人形はなぜだか、一緒に過ごしたある人間の女のことも思い出していた。女には子どもが四人いた。


「恵、百合華、理美、夏希」


 四人の子どもたちの名前を、人形は覚えている。その子どもたちが自分を拾って、持ち帰ったからだった。

 一番目の恵が人形を洗い、二番目の百合華が人形遊びの服を着せた。三番目の理美が粘土で椅子を作り、四番目の夏希はよく人形を投げて叱られていた。にぎやかで、明るい家である。おもちゃ箱から毎日のように取り出され、紅茶を飲んだりデッサンの相手になったりした。

 その頃、人形には自我がなかったから、どうということもない。だいぶ後になってから、そういう遊びに付き合っていた日々のことが自前の記憶の箱に入っていると気付いたのだ。

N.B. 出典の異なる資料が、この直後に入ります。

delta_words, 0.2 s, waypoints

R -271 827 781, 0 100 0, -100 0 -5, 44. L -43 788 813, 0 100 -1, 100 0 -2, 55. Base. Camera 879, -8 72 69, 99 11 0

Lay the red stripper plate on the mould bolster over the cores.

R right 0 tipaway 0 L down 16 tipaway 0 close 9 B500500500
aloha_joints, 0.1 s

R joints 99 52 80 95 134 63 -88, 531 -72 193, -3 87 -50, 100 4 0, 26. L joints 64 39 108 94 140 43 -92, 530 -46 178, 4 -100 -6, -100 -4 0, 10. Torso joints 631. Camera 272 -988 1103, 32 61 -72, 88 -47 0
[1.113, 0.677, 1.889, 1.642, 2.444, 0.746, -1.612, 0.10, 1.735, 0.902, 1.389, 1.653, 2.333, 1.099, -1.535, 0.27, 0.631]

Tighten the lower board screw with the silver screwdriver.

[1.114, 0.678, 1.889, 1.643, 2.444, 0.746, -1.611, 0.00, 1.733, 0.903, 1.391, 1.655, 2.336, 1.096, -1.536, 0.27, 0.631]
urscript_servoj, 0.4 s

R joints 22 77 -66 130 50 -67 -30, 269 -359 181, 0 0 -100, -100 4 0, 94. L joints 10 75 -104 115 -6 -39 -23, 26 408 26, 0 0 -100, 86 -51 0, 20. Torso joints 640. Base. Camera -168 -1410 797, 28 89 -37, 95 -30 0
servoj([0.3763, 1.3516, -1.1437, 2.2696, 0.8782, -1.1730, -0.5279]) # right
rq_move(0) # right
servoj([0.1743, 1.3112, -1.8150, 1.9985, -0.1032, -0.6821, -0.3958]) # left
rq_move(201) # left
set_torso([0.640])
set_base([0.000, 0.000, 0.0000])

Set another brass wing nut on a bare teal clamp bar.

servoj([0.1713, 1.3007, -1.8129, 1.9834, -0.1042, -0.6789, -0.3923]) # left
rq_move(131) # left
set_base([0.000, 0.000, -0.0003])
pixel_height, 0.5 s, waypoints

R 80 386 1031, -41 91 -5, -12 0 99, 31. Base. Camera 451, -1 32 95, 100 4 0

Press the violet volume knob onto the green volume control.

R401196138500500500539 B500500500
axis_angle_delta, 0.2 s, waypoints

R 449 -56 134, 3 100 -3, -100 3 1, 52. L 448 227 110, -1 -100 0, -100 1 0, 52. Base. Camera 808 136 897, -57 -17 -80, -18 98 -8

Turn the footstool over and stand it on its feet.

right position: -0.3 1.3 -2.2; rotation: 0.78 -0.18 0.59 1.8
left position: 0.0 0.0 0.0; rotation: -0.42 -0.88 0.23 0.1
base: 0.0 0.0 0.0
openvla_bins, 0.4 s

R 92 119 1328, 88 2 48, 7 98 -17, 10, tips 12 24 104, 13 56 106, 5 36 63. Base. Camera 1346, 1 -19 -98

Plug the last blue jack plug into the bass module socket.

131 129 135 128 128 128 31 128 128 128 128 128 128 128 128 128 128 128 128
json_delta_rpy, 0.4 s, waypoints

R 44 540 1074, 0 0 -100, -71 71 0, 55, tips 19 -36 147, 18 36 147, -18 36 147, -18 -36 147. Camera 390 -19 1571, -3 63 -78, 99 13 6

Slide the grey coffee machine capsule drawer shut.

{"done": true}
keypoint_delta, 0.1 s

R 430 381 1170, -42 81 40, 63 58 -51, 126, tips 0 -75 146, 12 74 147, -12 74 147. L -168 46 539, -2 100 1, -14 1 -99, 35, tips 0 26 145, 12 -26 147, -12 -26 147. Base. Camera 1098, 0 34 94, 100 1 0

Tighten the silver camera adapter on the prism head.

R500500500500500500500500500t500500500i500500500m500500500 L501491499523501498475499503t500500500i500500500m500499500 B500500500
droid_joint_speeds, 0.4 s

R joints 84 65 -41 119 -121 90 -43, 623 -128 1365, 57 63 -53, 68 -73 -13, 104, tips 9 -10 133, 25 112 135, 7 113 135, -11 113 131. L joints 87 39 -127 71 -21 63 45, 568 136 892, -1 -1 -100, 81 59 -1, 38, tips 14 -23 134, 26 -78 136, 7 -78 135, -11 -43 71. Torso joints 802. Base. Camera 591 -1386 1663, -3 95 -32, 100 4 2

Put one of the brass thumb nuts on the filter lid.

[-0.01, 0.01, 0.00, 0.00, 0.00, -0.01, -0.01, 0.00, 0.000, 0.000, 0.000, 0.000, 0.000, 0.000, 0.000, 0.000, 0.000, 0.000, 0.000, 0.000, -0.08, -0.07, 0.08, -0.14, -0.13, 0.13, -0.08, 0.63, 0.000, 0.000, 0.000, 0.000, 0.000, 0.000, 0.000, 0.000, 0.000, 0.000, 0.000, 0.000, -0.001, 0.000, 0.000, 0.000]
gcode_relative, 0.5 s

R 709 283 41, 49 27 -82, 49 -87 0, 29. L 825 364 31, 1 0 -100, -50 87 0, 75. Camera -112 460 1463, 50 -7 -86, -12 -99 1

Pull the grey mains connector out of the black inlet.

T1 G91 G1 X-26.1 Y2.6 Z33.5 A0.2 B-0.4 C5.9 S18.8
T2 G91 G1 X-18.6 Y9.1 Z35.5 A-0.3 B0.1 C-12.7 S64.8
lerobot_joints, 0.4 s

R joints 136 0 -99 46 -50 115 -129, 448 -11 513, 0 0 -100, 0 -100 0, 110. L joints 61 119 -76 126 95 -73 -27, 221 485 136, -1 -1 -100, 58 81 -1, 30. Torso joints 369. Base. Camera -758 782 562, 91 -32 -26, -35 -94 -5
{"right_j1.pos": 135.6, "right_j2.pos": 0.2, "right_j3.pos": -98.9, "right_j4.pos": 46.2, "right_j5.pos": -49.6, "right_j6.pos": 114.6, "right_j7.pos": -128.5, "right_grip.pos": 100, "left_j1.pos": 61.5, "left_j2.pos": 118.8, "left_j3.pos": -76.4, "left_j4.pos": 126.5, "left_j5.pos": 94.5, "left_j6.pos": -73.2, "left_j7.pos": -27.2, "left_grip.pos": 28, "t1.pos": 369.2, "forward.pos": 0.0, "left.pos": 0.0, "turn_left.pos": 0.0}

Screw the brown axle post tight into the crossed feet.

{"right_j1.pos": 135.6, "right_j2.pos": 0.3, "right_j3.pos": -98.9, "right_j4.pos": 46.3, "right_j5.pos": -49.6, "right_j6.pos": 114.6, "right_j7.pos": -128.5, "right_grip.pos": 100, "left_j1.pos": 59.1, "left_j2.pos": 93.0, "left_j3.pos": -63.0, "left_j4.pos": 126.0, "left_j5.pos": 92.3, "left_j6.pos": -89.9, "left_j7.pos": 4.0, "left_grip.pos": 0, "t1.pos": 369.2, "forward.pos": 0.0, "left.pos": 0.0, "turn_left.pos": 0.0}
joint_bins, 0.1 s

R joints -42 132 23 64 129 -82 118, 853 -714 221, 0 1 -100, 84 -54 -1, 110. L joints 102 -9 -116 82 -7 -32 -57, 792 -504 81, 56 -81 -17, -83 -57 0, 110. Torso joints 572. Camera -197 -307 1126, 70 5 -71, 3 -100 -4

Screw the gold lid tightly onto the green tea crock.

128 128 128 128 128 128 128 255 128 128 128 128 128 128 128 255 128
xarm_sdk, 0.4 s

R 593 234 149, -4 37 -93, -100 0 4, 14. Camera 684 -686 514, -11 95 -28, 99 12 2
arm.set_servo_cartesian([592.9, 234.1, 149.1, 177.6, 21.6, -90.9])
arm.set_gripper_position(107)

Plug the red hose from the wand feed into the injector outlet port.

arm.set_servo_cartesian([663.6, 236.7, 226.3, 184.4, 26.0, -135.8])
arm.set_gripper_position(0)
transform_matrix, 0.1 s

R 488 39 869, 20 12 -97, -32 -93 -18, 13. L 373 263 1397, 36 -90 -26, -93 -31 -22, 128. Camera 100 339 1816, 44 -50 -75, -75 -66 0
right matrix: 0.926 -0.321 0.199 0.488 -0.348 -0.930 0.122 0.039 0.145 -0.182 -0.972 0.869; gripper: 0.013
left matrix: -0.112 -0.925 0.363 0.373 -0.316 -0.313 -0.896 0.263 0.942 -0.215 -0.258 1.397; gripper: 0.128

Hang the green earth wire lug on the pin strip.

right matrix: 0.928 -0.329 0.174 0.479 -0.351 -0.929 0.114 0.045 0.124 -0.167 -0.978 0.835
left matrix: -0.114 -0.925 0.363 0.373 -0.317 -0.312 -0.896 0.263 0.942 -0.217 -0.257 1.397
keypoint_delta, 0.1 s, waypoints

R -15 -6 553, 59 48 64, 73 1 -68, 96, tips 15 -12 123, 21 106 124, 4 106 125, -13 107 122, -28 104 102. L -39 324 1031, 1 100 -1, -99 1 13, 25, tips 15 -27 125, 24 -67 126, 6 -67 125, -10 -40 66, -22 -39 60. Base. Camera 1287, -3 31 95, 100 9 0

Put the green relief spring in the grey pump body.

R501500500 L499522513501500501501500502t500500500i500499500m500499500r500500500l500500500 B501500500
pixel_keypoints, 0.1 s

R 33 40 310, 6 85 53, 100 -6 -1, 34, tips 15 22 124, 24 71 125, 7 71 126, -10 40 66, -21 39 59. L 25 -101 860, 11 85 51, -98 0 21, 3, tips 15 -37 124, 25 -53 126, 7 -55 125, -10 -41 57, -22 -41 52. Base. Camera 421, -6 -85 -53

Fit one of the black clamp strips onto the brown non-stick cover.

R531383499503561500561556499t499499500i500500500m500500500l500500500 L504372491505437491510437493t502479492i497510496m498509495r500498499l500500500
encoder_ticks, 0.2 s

 ある日の夕方、五人の家族が家にいた。人形は片付けられていたが、蓋の無いおもちゃ箱から顔だけがひょこりと飛び出たままになっていた。そこへ、土足のまま、お揃いの服を着た人間たちがやってきて五人を連れていったきり、人形の顔に、体に埃が積もっていった。


 顔を布で拭かれて視界が明らかになったとき、四人の子どもの母があった。年をとって、完全な白髪に黒い瞳の、皺の寄った哀しげな顔だ。女は友人をたくさん連れてやってきて、部屋のものをみんな持っていく。

 女は写真なんかと一緒に人形と、固い粘土の椅子を手元に置いた。薄い布を何枚も集めただけの寝床に、人形も寝かせた。


 四人の子どもたちはどこへ行ったのか。あれから何があったのか。それを女とその仲間たちの会話から知ってもなお、人形にはこころがない。


 女の皺は深く、白髪は腰まで伸びていた。ある日、女はハサミを持ってきて、髪をちょきんと切り取った。それから人形に手を伸ばし、自分の白い髪を一本ずつ植えたのだった。抜けないような工夫を凝らしていたから、何時間も、何日もかかった。仲間がやってきて、手伝ってくれるときもあったが、女は自分でやりたがった。


人形の目に映るのは、懇願する一人の女の姿である。その頃も、人形自身に自我はない。


 髪の支度はすっかり済んだ。器用に編み込まれた髪は、やわらかい銀色だ。新しい服が端切れで何着か縫われ、顔も爪も鮮やかに描き直された。固い粘土の椅子に腰かける人形に、女は一心不乱に祈る。手を合わせ、膝をつき、一生懸命に祈る。時には涙を、ぽと、ぽとと落とす。すっかり短くなった蝋燭が立てられ、ありあわせの物で祭壇が作られ、人形は日がな一日、請われる。そのうち、女の仲間も参加して、泣きながらお願いするようになった。